As previously reported, extended periods of fictive locomotion in the decerebrate cat preparation result in a characteristic distribution of c-fos-positive neurons in the lumbar spinal cord (Dai et al., unpublished observations). ChAT-positive cells are also clearly active during locomotion. Double-labeled cells displayed a distribution extending to ventral laminae VII, VIII, and possibly IX. Most were located in the medial portion of lamina VII close to lamina X, where double-labeled cells were more numerous than in the lateral portion. These laminar locations are consistent with the idea that intermediate and deeper spinal laminae contain interneurons important in producing and organizing motor output.

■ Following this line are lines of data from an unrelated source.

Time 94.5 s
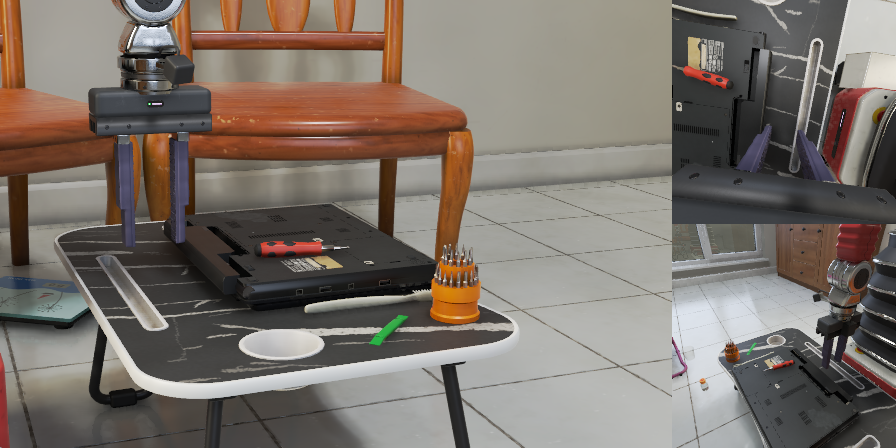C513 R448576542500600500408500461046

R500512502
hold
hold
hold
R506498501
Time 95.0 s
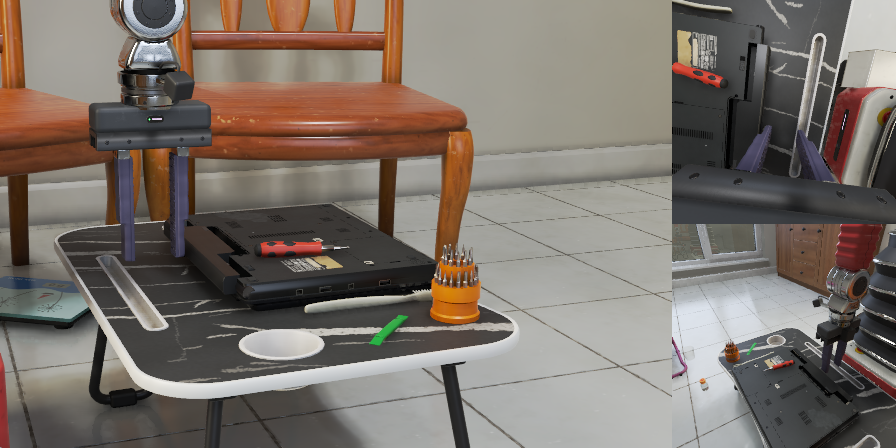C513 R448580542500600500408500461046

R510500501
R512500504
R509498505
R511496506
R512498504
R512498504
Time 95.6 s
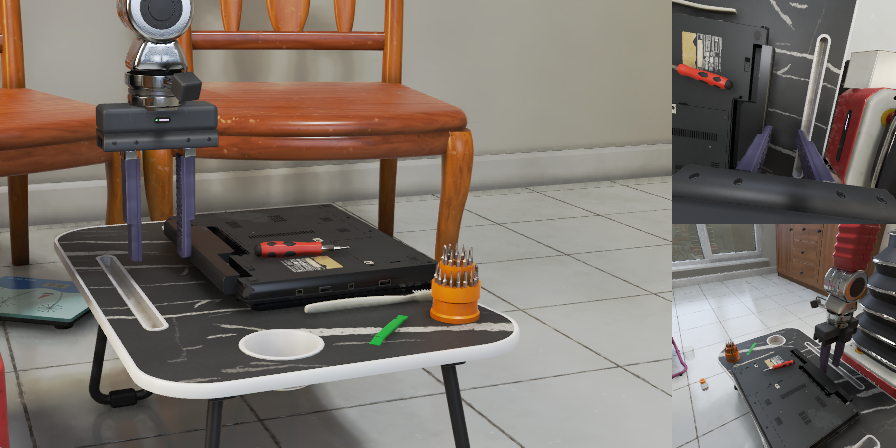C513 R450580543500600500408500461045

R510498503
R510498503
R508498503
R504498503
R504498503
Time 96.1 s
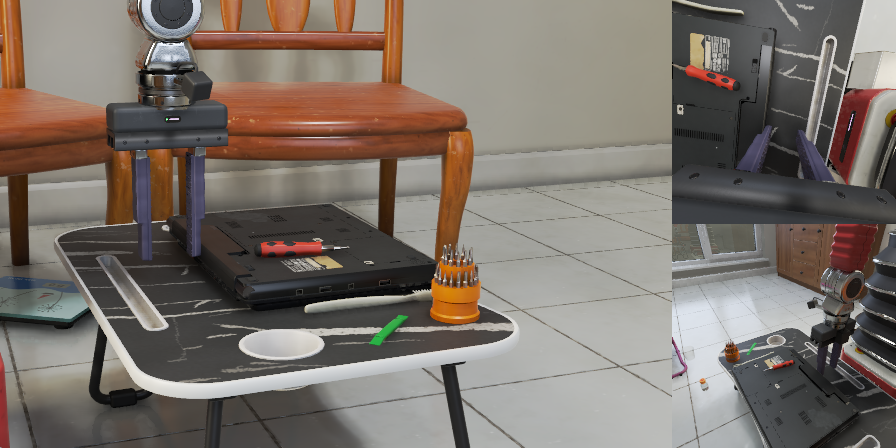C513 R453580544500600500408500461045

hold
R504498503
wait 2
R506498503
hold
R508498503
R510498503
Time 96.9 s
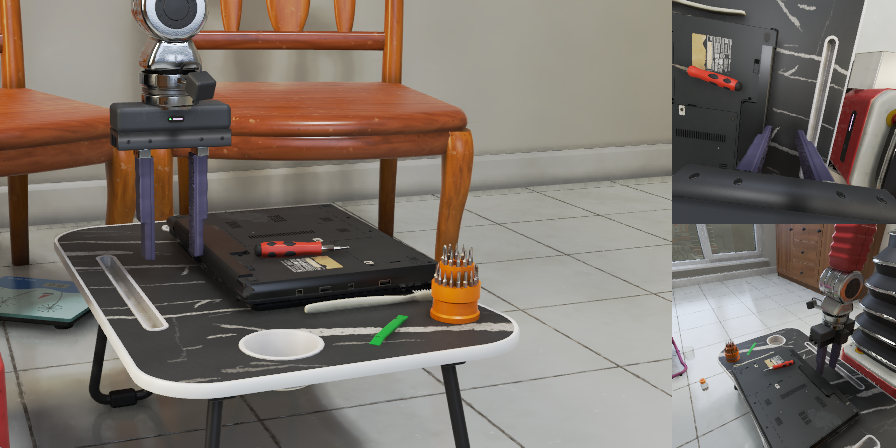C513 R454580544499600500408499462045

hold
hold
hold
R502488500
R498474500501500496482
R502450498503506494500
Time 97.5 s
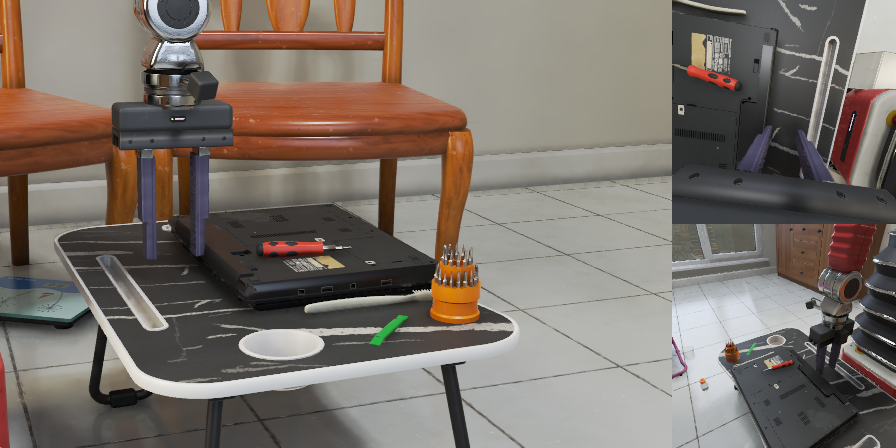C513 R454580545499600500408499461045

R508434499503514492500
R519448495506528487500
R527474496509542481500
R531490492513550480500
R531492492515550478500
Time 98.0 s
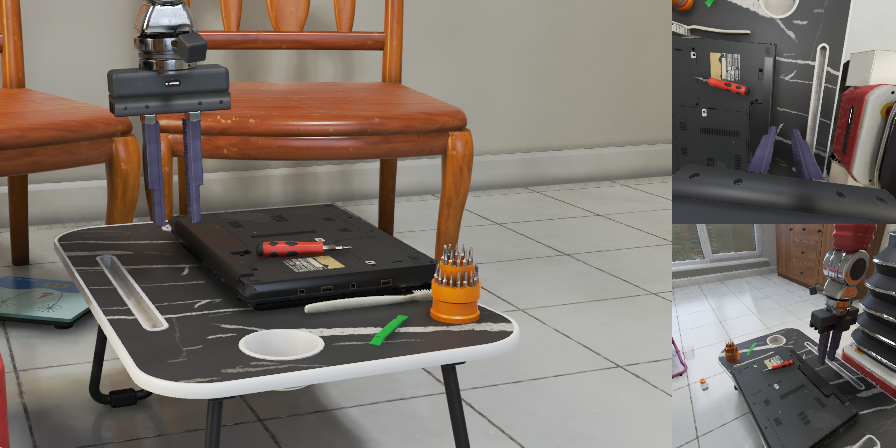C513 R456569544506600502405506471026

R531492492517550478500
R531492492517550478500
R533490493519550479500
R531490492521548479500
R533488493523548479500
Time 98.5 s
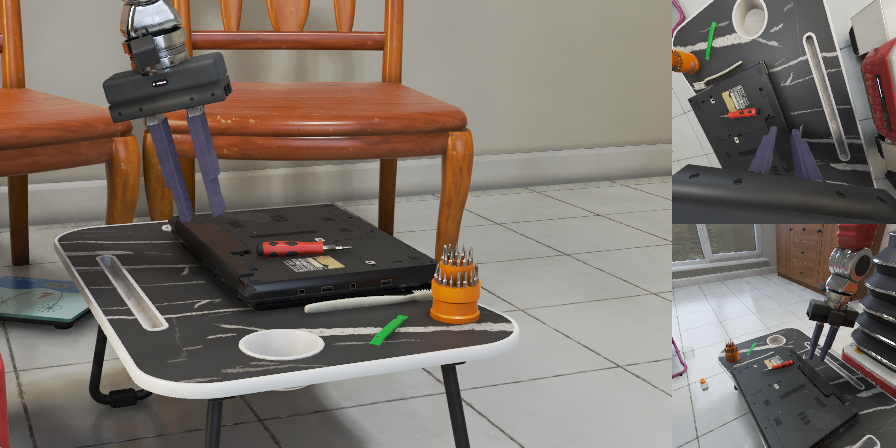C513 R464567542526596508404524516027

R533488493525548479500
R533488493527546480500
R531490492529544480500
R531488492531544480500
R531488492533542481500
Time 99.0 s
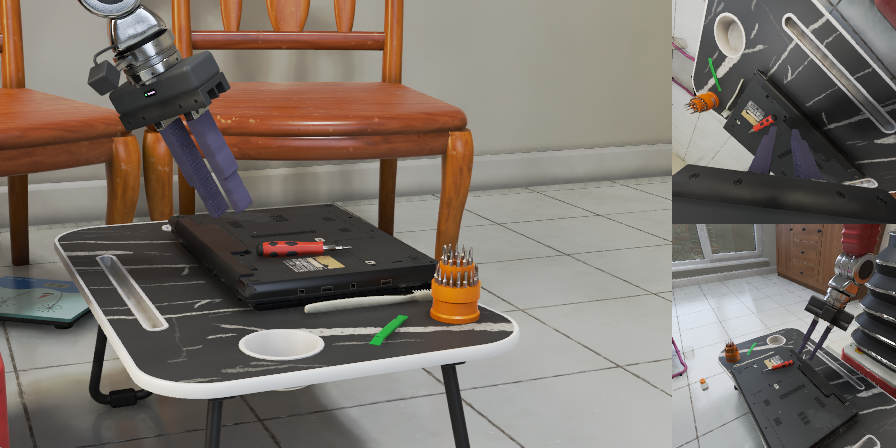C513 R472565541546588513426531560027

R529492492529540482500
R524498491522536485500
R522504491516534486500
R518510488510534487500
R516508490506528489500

Putative motoneurons were identified based on laminar location and
somal size. Using these criteria, it appears that only a small
subpopulation of large, ventrally located motoneurons were
c-fos positive. This is in agreement with previous reports, in which motoneurons proved difficult to label either with the c-fos or the 2-deoxyglucose method (Barajon et al.
1992; Dai et al. 1990
; Viala et al.
1988
).
Although our sample of identified cholinergic cells recorded during locomotion is limited, the results confirm that cholinergic cells in the region of partition cells are active during locomotion. Furthermore, it is possible from these results to define a new population of spinal neurons: cholinergic partition cells that are active during the extension phase of locomotion and project to the contralateral side of the spinal cord. The pattern of activity and high firing rates of the these cells suggests that they should make a significant contribution to the control of locomotion. The period of activity of all three cells started just prior to ipsilateral extension, spanned the entire extensor phase of the locomotor cycle, and had peak firing rates well in excess of 100 Hz.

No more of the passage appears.